I agree that the CRO could be the right person for the task, his suggested changes at NET could be the right ones, his track-record at TWLO could in fact be better than what a cursory glance at the numbers would suggest, and he could be wholly innocent of the current problems at TWLO (but that’s all unproven imo and a lot of “could be’s”).

Even if all that is true, though, I feel that the changes being made currently will rob NET of sales momentum in selling their complex Zero Trust products for at least a couple of quarters. A couple of quarters where their big adversary ZS (and others) have their tails up. The ZS sales team is even being called arrogant by some - a good thing imo as it exudes confidence and momentum. I fear there won’t be a lot of descaling done for the remainder of this year. I could be wrong of course, but I would rather not take that chance at this time - it’s a turnaround story for NET’s Zero Trust/new product revenues imo.

-wsm

24 Likes

They are shifting to the hybrid approach you mentioned, not moving away from bottom-up. they had bottom-up and are also adopting top-down for specific areas of their stack.

I think the GTM issues lied more in newer top-down enterprise sales side. but certainly the bottom-up GTM ops can grow stale and worsen at the scale Cloudflare is seeing. I’m sure the CRO is attempting to unify these sides into one sales machine to address gaps & failures in both.

19 Likes

The reason I said Cloudflare now is that unlike Zscaler prior to their issues is that Cloudflare has never (yet) succeeded with top-down sales…at least not meaningfully when looked at as a portion of their revenue.
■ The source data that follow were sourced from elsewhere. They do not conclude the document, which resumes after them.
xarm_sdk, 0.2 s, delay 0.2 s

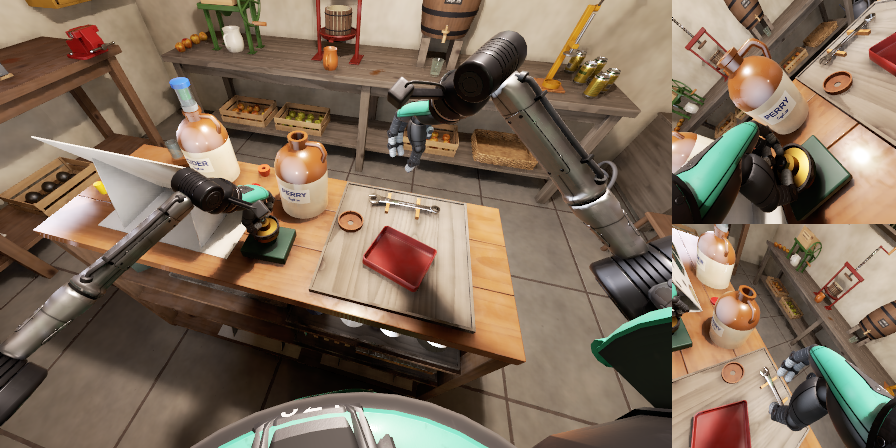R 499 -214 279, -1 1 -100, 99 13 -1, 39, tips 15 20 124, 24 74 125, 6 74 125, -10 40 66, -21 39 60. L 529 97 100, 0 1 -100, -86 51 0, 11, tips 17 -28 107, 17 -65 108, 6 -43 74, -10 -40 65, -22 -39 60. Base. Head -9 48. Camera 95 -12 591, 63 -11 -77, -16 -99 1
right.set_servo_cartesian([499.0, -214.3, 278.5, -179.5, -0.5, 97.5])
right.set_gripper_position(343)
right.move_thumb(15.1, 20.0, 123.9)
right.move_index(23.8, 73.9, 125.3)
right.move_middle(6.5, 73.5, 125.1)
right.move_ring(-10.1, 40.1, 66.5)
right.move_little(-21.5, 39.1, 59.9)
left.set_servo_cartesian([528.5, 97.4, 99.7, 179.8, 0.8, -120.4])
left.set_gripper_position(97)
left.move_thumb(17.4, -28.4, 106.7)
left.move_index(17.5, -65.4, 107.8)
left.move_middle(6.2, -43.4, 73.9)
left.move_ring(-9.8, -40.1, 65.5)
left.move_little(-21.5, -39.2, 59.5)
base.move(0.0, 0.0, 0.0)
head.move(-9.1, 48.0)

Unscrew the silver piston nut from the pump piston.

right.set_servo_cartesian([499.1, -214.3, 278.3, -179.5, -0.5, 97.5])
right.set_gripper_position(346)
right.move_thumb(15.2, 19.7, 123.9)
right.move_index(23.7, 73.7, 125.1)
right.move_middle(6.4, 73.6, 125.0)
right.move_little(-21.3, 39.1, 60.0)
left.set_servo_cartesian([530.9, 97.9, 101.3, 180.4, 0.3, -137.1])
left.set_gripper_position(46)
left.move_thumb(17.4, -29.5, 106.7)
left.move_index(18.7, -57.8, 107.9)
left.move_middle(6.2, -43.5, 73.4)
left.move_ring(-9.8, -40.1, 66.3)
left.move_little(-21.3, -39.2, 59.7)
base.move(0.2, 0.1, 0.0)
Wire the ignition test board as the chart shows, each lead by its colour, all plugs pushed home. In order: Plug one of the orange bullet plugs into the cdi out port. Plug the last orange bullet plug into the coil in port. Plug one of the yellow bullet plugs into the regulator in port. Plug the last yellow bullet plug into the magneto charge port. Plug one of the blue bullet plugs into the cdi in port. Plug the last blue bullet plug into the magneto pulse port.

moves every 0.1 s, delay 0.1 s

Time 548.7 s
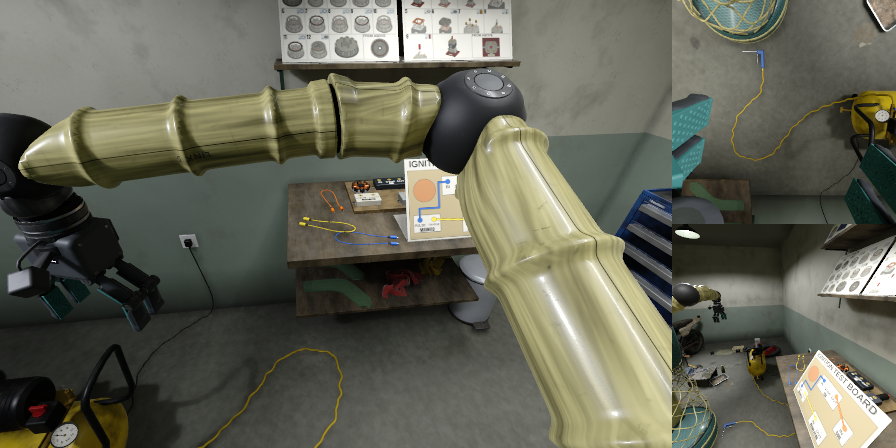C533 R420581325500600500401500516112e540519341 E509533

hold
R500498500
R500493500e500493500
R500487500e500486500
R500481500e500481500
That’s why I harp on how speculative Cloudflare is as an investment. They seem to have a decent legacy business going, but none of their awesome innovative products they seem to pump out once a week…none have really moved the needle much (yet).

Bear

13 Likes

Bear, I think that tracking of new products is not that bad for NET. It could be faster, of course, but it’s not bad. DDOG is faster in this respect with more than 50% ARR coming from not infra monitoring but NET is definitely growing revenues from new products at materially faster rate than from older ones. Please check the most recent presentation from their Investor’s day (pages 120-123). Zero Trust product now used by more than 20% of their clients and developers services also used by 20%+ of total clients. https://cloudflare.net/files/doc_downloads/Presentations/2023/Cloudflare-Investor-Day-2023-Published-Version.pdf

13 Likes

This point has been made before but I don’t think that the investor prezzo really tells us that much, @LearningInvest0r . Cloudflare do not split out their revenue. So we don’t know. Splitting out attach rates is not the same as splitting out revenue.
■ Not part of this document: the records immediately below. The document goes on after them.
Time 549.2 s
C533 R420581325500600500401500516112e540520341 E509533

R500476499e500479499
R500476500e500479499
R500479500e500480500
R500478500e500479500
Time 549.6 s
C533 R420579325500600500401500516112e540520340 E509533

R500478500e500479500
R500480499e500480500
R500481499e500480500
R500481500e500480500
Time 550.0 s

Many older companies have bundled things together and then claimed usage (and even revenue) based on having sold a bundle of products, some of which customers want and some which they don’t (think sms, voice and data bundles of telco’s or channel bundles of cable operators).

Until they split out how much revenue comes from the different parts of their business, I will doubt how well the act 2 and 3 stuff are doing.

No doubt they track that internally. So why not share it externally? Perhaps because the picture isn’t as pretty as they would like it to be? The fact that they seem to have stopped reporting on some numbers that probably aren’t that flattering anymore adds a bit of weight to this line of thinking.